For Trezor's SE-based devices: independent security research confirming that the physical attack vectors documented on older models are genuinely closed on the Safe 3/5 architecture. Continued open-source firmware audits without critical findings.
For Ledger's architecture: continued absence of SE-level compromises. Supply chain security improvements — reproducible builds, code signing, third-party audits of the Connect Kit and Ledger Live components.
A successful physical seed extraction from a Safe 3 or Safe 5 in published research would meaningfully weaken the case for the new Trezor architecture. A repeat supply chain attack on Ledger's software ecosystem — particularly one compromising the device firmware update mechanism rather than just the connector library — would raise more fundamental questions about the hardware security model's practical boundaries. A cryptographic vulnerability in either device's signing implementation would be in a different category entirely.
Now: Both devices work. The meaningful distinction for active buyers is: SE architecture + proprietary firmware (Ledger) vs SE architecture + open-source firmware (Trezor Safe 3/5). The older Trezor models without SE are a less obvious choice given documented physical vulnerabilities.
Next: Trezor's Safe 3/5 track record will accumulate. If independent researchers find the SE implementation solid under scrutiny, the gap between the two companies' security postures narrows considerably.
Later: The supply chain security question — how do you verify what software your hardware wallet is running, and how do you trust the ecosystem around it — is not fully resolved by either vendor. This is a harder problem than hardware isolation.

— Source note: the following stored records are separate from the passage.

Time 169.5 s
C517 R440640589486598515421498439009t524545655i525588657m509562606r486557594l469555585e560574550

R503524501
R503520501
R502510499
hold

This is an explanation of the architectural and historical differences between the two devices. It doesn't account for specific use cases, firmware update policies, coin support completeness, or the particular threat model you're operating under. Neither device is immune to user error — seed phrase storage, phishing resistance, and software hygiene matter as much as the hardware.
Both devices are legitimate cold storage options. The decision between them is a security architecture decision, not a binary question of safe vs unsafe. The tracked variables are the SE implementation on Trezor's newer lineup and Ledger's supply chain security posture — both of which are live questions.